Recelar en la contingencia es prudencia del valor, y fiar del enemigo, sueño del entendimiento. Bien discurría don Pedro de Alvarado cuando á cada numeroso pueblo que reducía dejaba un alentado militar presidio que lo aseguraba, y así en éste quedaron diez españoles y ciento y cuarenta tlaxcaltecos. Recelando siempre de su opinión y clara fama las quiebras, porque el suceso de un instante mide todo el espacio de una vida, y enseñado á triunfar de la fortuna se acariciaba con la fama; enseñado en la doctrina de Cortés, en la gran sagacidad con los suyos, advertido también en los sucesos de la militar disciplina, porque sabía que el mayor tesoro de los Príncipes y superiores es el amor de los súbditos; enseñado en aquella escuela á usar con grande garbo el arte de la guerra, y el arte de la gratitud generosa, con que hallaba pronta, rendida obediencia y amor extremado y manifiesto en las ejecuciones, sin topar retardación ni embarazo en la disposición y celeridad de las marchas.
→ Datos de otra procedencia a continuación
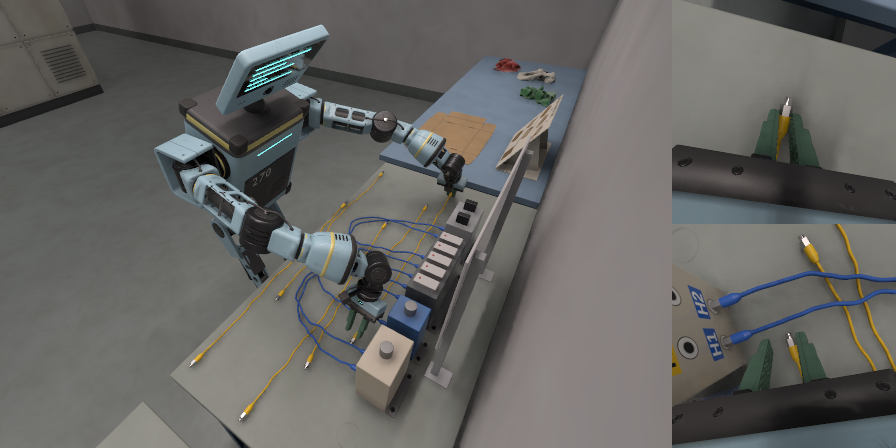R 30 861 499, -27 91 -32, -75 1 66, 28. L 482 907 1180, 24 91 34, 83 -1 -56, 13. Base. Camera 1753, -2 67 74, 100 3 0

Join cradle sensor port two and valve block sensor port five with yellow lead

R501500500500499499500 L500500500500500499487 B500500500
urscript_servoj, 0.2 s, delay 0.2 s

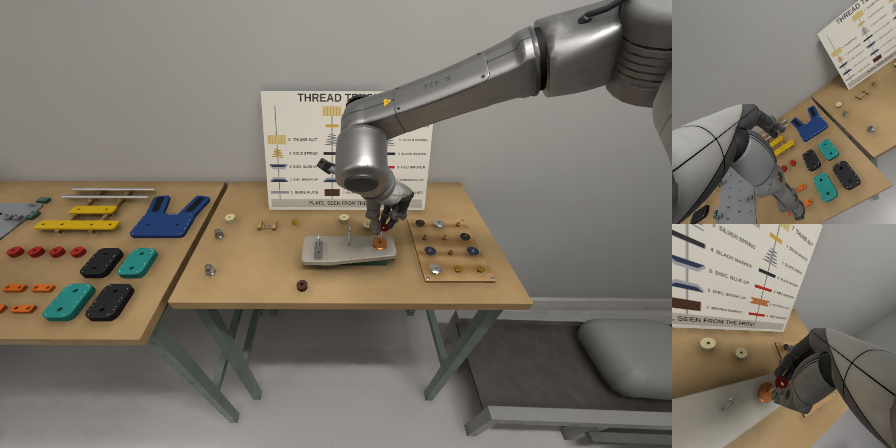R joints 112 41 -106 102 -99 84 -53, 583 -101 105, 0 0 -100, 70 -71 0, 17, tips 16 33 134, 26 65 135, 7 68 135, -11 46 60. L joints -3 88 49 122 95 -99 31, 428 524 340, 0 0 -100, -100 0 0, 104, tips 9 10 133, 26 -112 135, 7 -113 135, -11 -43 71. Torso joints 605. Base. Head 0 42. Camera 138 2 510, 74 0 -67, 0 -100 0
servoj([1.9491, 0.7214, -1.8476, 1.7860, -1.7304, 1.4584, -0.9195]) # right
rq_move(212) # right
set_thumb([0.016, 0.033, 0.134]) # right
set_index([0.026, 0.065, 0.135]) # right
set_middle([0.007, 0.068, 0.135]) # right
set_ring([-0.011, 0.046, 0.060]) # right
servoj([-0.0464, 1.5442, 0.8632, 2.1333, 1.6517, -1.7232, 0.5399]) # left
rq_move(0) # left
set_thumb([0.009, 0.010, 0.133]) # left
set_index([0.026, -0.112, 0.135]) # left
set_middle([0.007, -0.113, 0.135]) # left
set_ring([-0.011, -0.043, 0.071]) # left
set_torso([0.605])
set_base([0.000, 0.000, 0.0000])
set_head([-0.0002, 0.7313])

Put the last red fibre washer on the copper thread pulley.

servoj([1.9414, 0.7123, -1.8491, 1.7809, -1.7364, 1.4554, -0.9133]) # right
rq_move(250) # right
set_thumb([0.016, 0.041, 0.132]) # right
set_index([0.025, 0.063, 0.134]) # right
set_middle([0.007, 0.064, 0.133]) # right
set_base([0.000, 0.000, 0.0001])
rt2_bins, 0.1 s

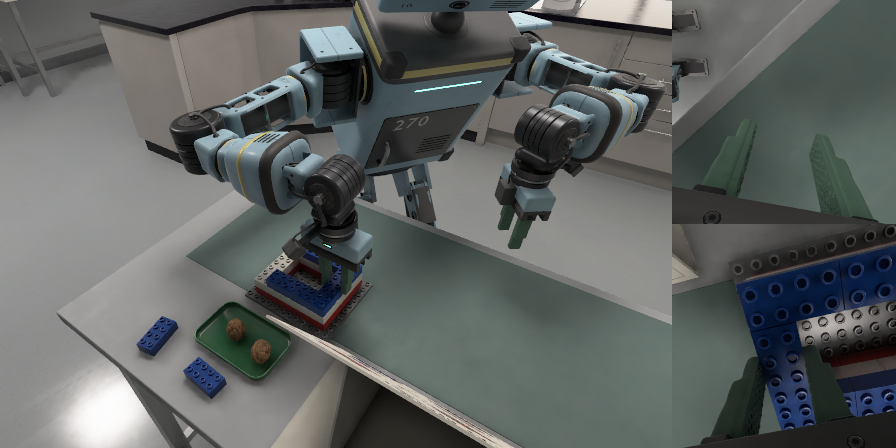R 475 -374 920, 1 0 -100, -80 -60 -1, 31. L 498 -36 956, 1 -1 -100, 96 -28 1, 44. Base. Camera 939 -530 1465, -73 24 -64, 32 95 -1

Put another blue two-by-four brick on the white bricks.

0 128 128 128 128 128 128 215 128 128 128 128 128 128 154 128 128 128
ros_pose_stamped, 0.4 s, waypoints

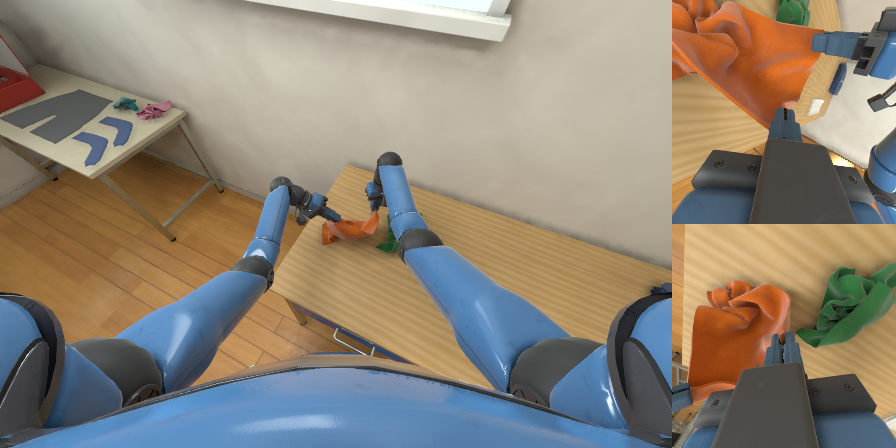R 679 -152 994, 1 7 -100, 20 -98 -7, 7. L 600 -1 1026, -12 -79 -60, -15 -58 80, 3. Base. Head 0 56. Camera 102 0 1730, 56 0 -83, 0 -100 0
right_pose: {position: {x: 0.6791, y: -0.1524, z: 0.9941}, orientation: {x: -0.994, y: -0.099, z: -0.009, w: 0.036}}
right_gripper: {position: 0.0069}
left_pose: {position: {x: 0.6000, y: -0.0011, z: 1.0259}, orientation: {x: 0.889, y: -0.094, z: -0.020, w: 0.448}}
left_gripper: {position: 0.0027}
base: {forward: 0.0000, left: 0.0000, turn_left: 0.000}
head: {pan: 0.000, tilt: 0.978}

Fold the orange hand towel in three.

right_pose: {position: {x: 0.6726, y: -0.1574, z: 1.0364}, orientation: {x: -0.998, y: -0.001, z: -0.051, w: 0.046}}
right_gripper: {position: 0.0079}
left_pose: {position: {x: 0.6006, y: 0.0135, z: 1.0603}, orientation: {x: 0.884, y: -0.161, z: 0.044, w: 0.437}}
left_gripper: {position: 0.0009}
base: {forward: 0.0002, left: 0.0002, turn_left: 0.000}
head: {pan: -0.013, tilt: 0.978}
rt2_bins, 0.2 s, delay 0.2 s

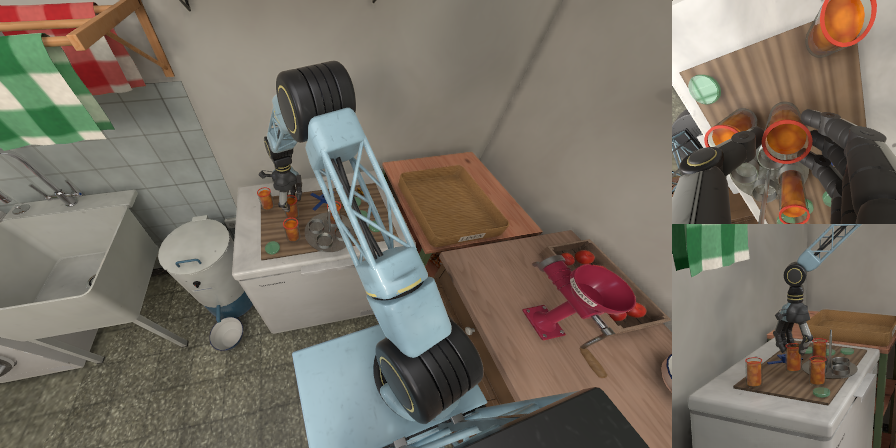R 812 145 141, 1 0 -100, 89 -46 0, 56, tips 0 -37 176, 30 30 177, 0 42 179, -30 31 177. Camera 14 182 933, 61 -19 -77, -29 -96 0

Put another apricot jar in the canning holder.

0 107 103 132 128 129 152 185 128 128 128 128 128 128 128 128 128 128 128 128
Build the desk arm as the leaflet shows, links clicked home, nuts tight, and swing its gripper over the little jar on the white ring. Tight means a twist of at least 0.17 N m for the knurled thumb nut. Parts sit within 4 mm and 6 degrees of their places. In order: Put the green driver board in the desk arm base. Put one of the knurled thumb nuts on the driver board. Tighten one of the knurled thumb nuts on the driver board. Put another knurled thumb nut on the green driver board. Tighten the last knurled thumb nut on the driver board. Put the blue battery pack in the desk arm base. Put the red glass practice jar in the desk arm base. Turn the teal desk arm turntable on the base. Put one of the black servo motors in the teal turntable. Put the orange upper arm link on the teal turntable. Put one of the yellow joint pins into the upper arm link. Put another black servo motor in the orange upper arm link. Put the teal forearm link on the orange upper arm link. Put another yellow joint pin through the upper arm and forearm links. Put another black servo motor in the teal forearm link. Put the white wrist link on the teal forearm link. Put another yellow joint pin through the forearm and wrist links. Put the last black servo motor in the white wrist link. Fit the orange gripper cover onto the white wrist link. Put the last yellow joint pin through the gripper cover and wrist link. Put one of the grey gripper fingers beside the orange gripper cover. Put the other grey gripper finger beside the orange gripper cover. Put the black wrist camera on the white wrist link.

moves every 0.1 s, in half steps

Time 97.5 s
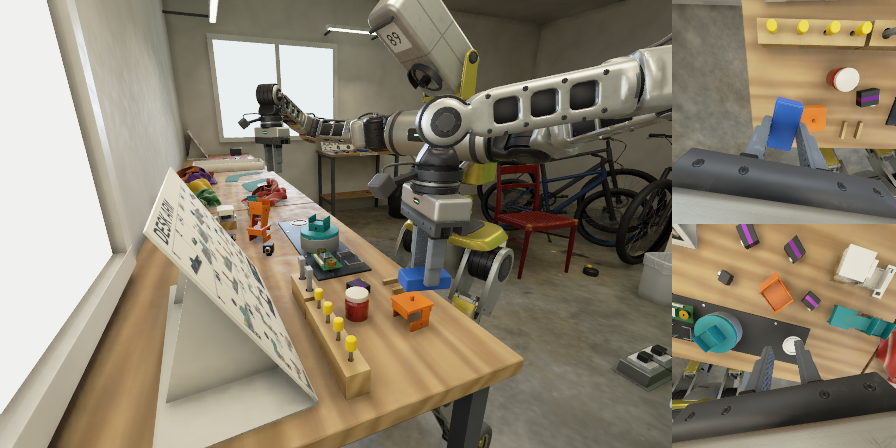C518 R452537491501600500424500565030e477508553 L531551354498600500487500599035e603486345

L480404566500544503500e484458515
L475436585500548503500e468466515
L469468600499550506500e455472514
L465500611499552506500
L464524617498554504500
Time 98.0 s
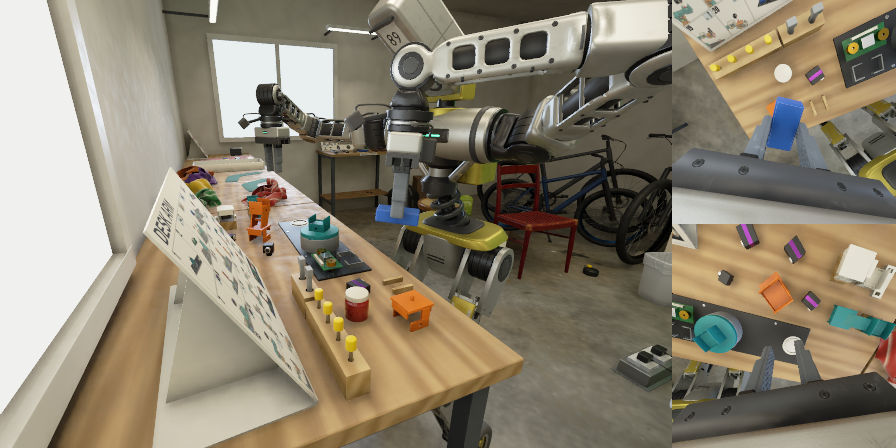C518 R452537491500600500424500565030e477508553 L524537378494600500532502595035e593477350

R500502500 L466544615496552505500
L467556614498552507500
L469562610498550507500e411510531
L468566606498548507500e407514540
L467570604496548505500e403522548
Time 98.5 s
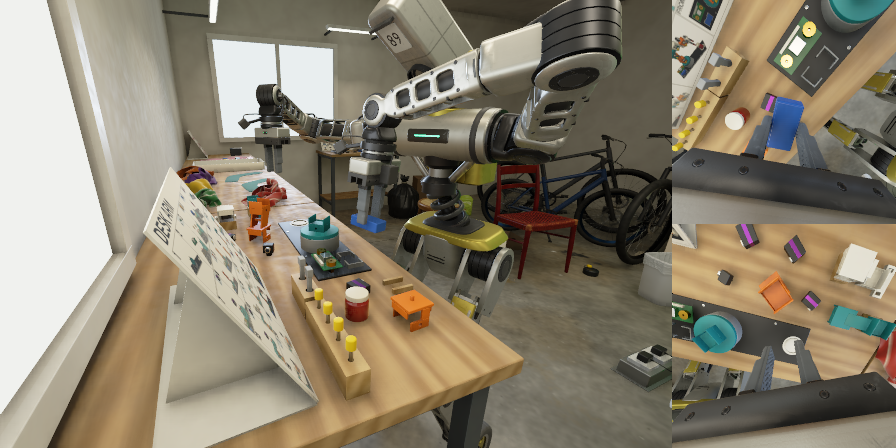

Al mediar el año de 1526, me dice la tradición que reposaba el ejército español, al modo de entre tanto, de las fatigas que le habían ocasionado las guerras y campaña mantenida sobre la toma, conquista y reducción de varios y poderosos pueblos, y últimamente acabada de terminar con pocos días de descanso y refresco la conquista de Esquintepeque, que se referirá en la Segunda parte, cuando al terminar las luces del día penúltimo de Agosto del año de 1526 sobrevino el aviso de la sublevación de Sacattepeques, por uno de los soldados despachado del camino por los soldados y gente del presidio que habían salido huyendo de aquel confín; y por si acaso en el tránsito de su retirada hallaban algún impedimento de emboscada ó otro género de militar arbitrio contrario, quisieron prevenirse con este aviso que puso en cuidado y confusión á los nuestros de Goathemala. Mas sobreviniendo luego á la mañana siguiente el presidio de Sacattepeques, de quien era capitán y cabo Diego de Alvarado, que después pasó con seiscientos caballeros de Goathemala á la conquista del Perú y poblazón de las ciudades de Lima, Quito y Puerto Viejo, á su llegada tomó más desahogo nuestro ejército de Goathemala, instruído con clara relación y noticia del suceso y principio de la violenta resolución de aquellos indios; que sólo en la incapacidad disculpable de esta nación pudo caber el osar á tan abominable delito, que hizo tropezar y caer en la red á todos sus comarcanos, y al valor español en desesperación de su quietud con la experiencia destas ligeras alteraciones, bien que nunca descaecido ni desmayado su natural valor; porque sabía Alvarado y sus capitanes que con lo que el contrario tomase arma el cobarde, y más sabiendo de Diego de Alvarado el motivo y causa del movimiento y sublevación que según el manuscrito era:

Que cuatro días antes que sobreviniese la alteración y alboroto de los Sacattepeques, había acaecido en aquel país un recio y grave terremoto (que fue sin duda el que refiere mi Castillo[2] les cogió, con lo demás del resto del ejército de Honduras en la cuesta del Río de las Cañas), que en lo estruendoso y confuso del ruido, lo sacudido de los estremecimiento de la tierra, que quedó abierta en rajaduras y grietas, y lo apretado y tupido de la oscuridad, procedida del polvo ocasionado del desplomo, estrago y ruina de algunos caducos y pobres edificios, que aumentando el horror y asombro de los habitadores, así los accidentes referidos como la vocería y el ver de las barrancas vecinas levantarse repetido y espeso polvo de los desplomos de sus paredones, hacía mayor el efecto del miedo; juzgando ser aquella la última y temerosa hora del mundo: y cuando prorrumpian los indios en descompasados y lamentables clamores al auxilio de sus malditos y infames Dioses, corriendo despavoridos de unas partes á otras, los nuestros invocaban confiados, aunque también confusos y temerosos, los dulces y soberanos nombres de Jesús y María; cuando, aun después de pausado el movimiento de la tierra, sin poder tomar reposo ni ocupar las habitaciones hasta el asomar la noche por la culpa de los montes.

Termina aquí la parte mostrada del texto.